Allgemeine Informationen zur Ausbildung finden Sie unter dem Punkt Ausbildung im Bürgerbereich.

Zweite Änderung der Ersten Förderrichtlinie für das Bundesprogramm „Ausbildungsplätze sichern“ am 27.03.2021 in Kraft getreten

Am 26.03.2021 wurde die zweite Änderung der Ersten Förderrichtlinie für das Bundesprogramm „Ausbildungsplätze sichern“ vom 23.03.2021 im Bundesanzeiger veröffentlicht.

In der Zweiten Weiterentwicklung der Ersten Förderrichtlinie sind folgende Änderungen vorgesehen:

  • Nahtlose Verlängerung der Ausbildungsprämien für Frühjahr 2021: Die Förderung mit Ausbildungsprämien wird nicht mit dem 15.02.2021 enden, sondern nahtlos fortgesetzt. Dazu werden die bislang geltenden Fördermöglichkeiten bis zum 31.05.2021 verlängert.
  • Für Ausbildungen, die ab dem 01.06.2021 beginnen, wird die neue (höhere) Fördersystematik in Kraft gesetzt werden: Verdoppelung der Ausbildungsprämien (von derzeit 2.000 bzw. 3.000 Euro) auf 4.000 bzw. 6.000 Euro.
  • Zum 01.06.2021 erfolgt bei den Ausbildungsprämien auch eine Erweiterung der Unternehmensgröße: Gefördert werden können dann kleine und mittlere Unternehmen mit bis zu 499 Mitarbeiter (bislang bis zu 249 Mitarbeiter).
  • Zuschüsse zur Vermeidung von Kurzarbeit werden bis Ende 2021 verlängert und die Förderung mit Inkrafttreten der Änderungen deutlich verbessert: Zukünftig wird zusätzlich die Hälfte der Brutto-Vergütung des Ausbilders (gedeckelt auf 4.000 Euro, zuzüglich 20 % Sozialversicherungspauschale) übernommen. Auch hier folgt eine Erweiterung der Unternehmensgröße auf kleine und mittlere Unternehmen mit bis zu 499 Mitarbeiter (bislang bis zu 249 Mitarbeiter).
  • Als neue Leistung wird ein „Lockdown II-Sonderzuschuss“ für Kleinstunternehmen mit bis zu vier Mitarbeiter eingeführt. Dieser wird einen einmaligen Zuschuss von 1.000 Euro je Azubi beinhalten, wenn die Geschäftstätigkeit aufgrund coronabedingter behördlicher Anordnung eingestellt oder nur in geringem Umfang (z. B. in Hotels: Geschäftsreisende; in der Gastronomie: Außerhausverkauf) weitergeführt werden konnte, die Ausbildung aber gleichwohl an mindestens 30 Tagen fortgesetzt wurde.
  • Die Übernahmeprämie wird bis Ende 2021 verlängert und – wie die neue Ausbildungsprämie plus – auf 6.000 Euro angehoben. Außer bei Insolvenz wird auch eine Förderung möglich sein, wenn die Kündigung durch den Ausbildungsbetrieb erfolgt ist oder droht, weil diesem die Fortführung der Ausbildung in Folge der Corona-Krise bis zum Ende nicht mehr möglich oder zumutbar ist.

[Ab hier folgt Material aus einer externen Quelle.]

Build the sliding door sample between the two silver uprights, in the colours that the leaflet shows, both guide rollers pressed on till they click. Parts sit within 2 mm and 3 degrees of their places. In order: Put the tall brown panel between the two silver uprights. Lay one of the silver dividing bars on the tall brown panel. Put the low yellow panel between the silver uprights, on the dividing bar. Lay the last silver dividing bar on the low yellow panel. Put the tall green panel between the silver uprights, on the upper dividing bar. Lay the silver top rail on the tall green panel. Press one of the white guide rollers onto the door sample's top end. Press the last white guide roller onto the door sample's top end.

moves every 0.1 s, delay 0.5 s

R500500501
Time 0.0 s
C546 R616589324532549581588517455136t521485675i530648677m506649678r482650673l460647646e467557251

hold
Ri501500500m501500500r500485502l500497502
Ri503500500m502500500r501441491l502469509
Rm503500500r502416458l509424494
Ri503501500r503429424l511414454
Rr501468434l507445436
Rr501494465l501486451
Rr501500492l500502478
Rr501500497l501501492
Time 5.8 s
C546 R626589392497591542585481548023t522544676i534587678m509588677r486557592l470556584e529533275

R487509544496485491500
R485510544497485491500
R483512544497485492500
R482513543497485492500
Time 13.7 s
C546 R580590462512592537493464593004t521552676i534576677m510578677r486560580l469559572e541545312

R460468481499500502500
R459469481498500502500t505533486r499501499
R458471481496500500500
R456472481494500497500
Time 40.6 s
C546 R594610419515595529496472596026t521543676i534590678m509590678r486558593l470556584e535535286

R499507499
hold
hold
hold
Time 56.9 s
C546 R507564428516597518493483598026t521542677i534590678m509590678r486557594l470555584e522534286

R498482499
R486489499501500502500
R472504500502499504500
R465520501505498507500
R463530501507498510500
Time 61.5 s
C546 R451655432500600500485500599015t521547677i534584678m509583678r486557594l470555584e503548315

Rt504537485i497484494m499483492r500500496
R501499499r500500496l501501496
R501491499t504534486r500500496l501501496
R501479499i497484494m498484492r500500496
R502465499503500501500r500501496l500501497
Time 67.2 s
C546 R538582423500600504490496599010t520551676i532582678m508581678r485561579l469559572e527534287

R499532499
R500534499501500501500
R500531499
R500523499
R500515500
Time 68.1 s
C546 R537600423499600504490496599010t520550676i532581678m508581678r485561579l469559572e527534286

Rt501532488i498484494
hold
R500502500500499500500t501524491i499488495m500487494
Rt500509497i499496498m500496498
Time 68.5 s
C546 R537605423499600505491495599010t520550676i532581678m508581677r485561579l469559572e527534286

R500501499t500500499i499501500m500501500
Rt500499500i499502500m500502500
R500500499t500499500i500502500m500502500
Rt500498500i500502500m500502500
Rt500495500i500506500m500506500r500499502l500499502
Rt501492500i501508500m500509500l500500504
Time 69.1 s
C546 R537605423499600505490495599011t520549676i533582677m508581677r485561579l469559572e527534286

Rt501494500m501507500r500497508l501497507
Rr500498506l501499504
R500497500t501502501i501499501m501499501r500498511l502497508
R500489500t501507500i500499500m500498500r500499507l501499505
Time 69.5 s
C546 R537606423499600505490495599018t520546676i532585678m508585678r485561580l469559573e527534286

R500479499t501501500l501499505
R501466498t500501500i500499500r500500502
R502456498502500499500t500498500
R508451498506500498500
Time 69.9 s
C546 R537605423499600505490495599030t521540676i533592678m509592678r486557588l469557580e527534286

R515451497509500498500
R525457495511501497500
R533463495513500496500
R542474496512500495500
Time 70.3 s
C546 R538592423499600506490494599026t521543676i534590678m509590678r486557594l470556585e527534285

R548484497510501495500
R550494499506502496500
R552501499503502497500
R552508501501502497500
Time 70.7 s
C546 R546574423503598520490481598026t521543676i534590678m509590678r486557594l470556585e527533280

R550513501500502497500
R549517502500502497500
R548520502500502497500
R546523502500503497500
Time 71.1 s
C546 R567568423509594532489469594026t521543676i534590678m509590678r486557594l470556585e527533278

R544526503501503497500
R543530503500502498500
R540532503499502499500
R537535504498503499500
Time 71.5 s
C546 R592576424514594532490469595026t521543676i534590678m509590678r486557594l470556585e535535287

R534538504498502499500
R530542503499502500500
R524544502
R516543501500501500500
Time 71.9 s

Zuständig für die Anträge auf die Förderleistungen und deren Bewilligung ist die jeweilige Agentur für Arbeit. Die Antragsformulars können online auf der Internetseite der Bundesagentur für Arbeit aufgerufen werden unter https://www.arbeitsagentur.de/unternehmen/finanziell/bundesprogramm-ausbildungsplaetze-sichern.

Weiterführende Informationen finden Sie außerdem beim BMAS unter https://www.bmas.de/DE/Arbeit/Aus-und-Weiterbildung/Ausbildungsfoerderung/ausbildungsplaetze-sichern.html.

Erste Änderung der Förderrichtlinie für das Bundesprogramm "Ausbildungsplätze sichern" am 11.12.2020 in Kraft getreten

Am 10.12.2020 wurde die Erste Änderung der Ersten Förderrichtlinie für das Bundesprogramm „Ausbildungsplätze sichern" vom 07.12.2020 im Bundesanzeiger veröffentlicht. Damit reagiert die Bundesregierung auf die umfangreichen Folgen der weiterhin bestehende Corona-Krise, indem sie die Fördervoraussetzungen für die Ausbildungsprämien erleichtert und Übernahmeprämien und Zuschüsse zur Ausbildungsvergütung bis Mitte 2021 verlängert. Die Änderungen der Förderrichtlinie treten am 11.12.2020 in Kraft.

Im Einzelnen:

  • Kleine und mittlere Ausbildungsbetriebe können künftig bereits mit Ausbildungsprämien und Ausbildungsprämien plus gefördert werden, wenn sie Umsatzeinbußen von durchschnittlich mindestens 50 % innerhalb von zwei Monaten zwischen April bis Dezember 2020 hatten – oder in fünf zusammenhängenden Monaten Einbußen von durchschnittlich mindestens 30 % gegenüber dem Vorjahr verkraften müssen (bisher: durchschnittlich mindestens 60 % in April und Mai 2020 gegenüber Vorjahr).
  • Die Durchführung von Kurzarbeit kann für die Ausbildungsprämien und Ausbildungsprämien plus auch im zweiten Halbjahr 2020 berücksichtigt werden (bisher: nur erstes Halbjahr 2020).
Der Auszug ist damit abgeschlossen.